Órgão Julgador: Órgão Especial

Suscitante: 15ª Câmara de Direito Público do Tribunal de Justiça de São Paulo

Interessados: Município de São Paulo e LCR Contadores Associados s/s Ltda. Objeto: Artigo 13 da Lei nº 17.719/2022, do Município de São Paulo/SP.

Incidente de Arguição de Inconstitucionalidade. Art. 13 da lei 17.719/22, do município de São Paulo. Acolhimento. Declarada a inconstitucionalidade do referido artigo.

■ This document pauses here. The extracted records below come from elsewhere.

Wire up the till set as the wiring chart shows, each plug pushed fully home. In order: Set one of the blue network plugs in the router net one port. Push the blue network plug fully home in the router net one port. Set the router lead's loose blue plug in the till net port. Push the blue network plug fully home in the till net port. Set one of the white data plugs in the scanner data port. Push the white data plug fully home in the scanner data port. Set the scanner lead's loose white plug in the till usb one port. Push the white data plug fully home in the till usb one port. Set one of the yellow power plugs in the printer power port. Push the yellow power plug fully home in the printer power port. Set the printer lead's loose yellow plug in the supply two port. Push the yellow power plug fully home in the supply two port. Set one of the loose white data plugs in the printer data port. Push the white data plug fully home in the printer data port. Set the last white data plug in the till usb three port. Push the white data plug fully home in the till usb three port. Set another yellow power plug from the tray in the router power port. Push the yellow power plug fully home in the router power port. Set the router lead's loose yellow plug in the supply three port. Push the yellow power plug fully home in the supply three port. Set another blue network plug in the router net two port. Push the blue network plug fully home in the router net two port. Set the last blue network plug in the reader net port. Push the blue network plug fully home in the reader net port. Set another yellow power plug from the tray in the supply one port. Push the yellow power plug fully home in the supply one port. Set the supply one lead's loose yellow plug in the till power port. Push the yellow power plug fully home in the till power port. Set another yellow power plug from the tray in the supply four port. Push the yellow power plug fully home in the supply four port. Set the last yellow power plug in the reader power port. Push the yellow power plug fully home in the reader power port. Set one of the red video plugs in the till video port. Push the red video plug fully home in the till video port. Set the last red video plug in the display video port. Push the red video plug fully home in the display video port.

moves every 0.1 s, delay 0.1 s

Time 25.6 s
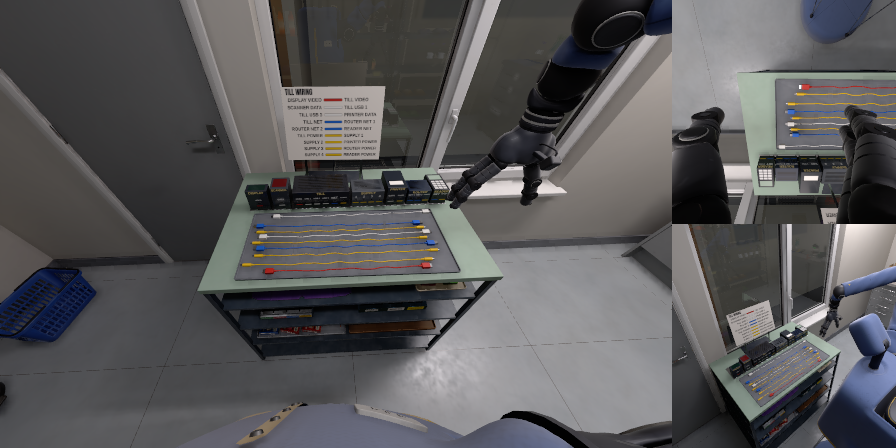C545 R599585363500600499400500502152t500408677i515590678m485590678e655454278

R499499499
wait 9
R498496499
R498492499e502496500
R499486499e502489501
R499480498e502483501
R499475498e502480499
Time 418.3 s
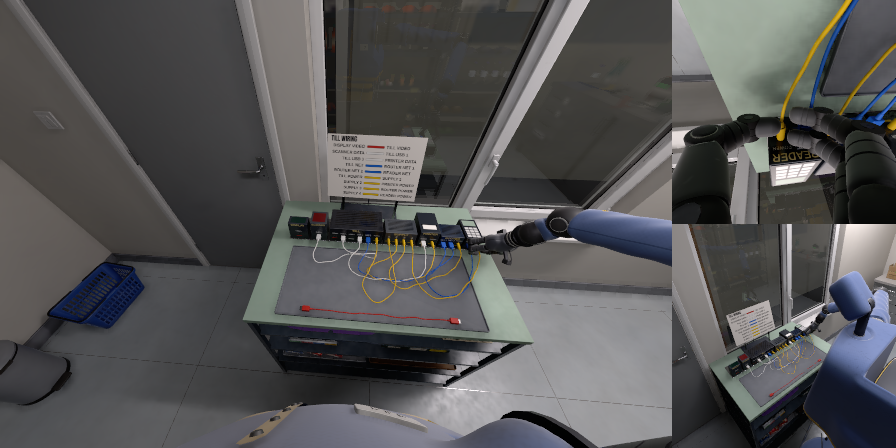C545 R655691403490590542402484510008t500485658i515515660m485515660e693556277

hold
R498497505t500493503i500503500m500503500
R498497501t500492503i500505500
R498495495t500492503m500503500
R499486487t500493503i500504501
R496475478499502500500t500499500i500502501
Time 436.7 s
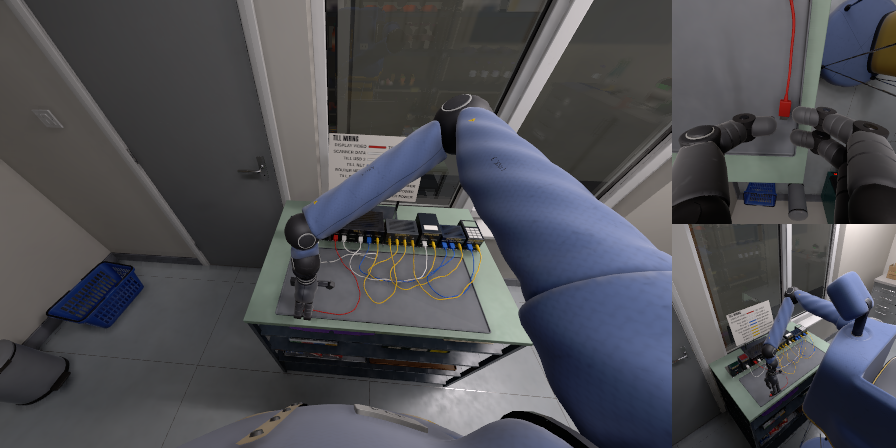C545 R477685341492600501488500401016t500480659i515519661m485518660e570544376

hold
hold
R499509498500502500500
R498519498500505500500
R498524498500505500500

Julgando apelação interposta em sede de Mandado de Segurança, a Colenda 15ª Câmara de Direito Público suscitou o presente incidente de inconstitucionalidade. Infere-se dos autos que a sociedade impetrante se voltou preventivamente contra as faixas instituídas pela lei 17.719, de 26/11/21, do município de São Paulo para o cálculo do imposto sobre serviços de qualquer natureza ISS prestados por sociedades uniprofissionais. Em síntese, argumentou que o regime progressivo baseado na receita bruta presumida dessas sociedades violou os princípios constitucionais que regem o poder de tributar, como o da legalidade, da capacidade contributiva e da isonomia, além de ter sido instituída por matéria reservada a lei complementar. Por tais razões, pugnou pela abstenção de tributação pelo município de São Paulo, considerando tais modificações (fls. 1-16). A segurança foi concedida (fls. 116-120). Interposta apelação (fls. 135-160), e contrarrazoada (fls. 166-176), a Colenda 15ª Câmara de Direito Público suscitou incidente de inconstitucionalidade relativo à lei 17.719, de 26/11/21, do município de São Paulo, e, em especial, ao seu art. 13 (fls. 189-198), sob os argumentos assim ementados (fl. 190):

“REMESSA NECESSÁRIA E APELAÇÃO CÍVEL MANDADO DE SEGURANÇA – ISS ALÍQUOTA PROGRESSIVA MUNICÍPIO DE SÃO PAULO SOCIEDADE UNIPROFISSIONAL ALTERAÇÕES PROMOVIDAS PELA LEI MUNICIPAL 17.719/21 QUE ESTABELECE PRESUNÇÃO DE FATURAMENTO COM BASE NO NÚMERO DE PROFISSIONAIS DA SOCIEDADE UNIPROFISSIONAL INOBSERVÂNCIA DO DISPOSTO NO ART. 9º, §§1º E 3º, DO DECRETOLEI 406/68 CONTROVÉRSIA QUE DEVE SER SUBMETIDA AO ÓRGÃO ESPECIAL DESTA COL. CORTE INTELIGÊNCIA DO ART. 97 DA CF E SÚMULA VINCULANTE 10 DO STF REMESSA DOS AUTOS PARA O COLENDO ÓRGÃO ESPECIAL DO TRIBUNAL DE JUSTIÇA PARA APRECIAÇÃO SOBRE A CONSTITUCIONALIDADE DA NORMA”.    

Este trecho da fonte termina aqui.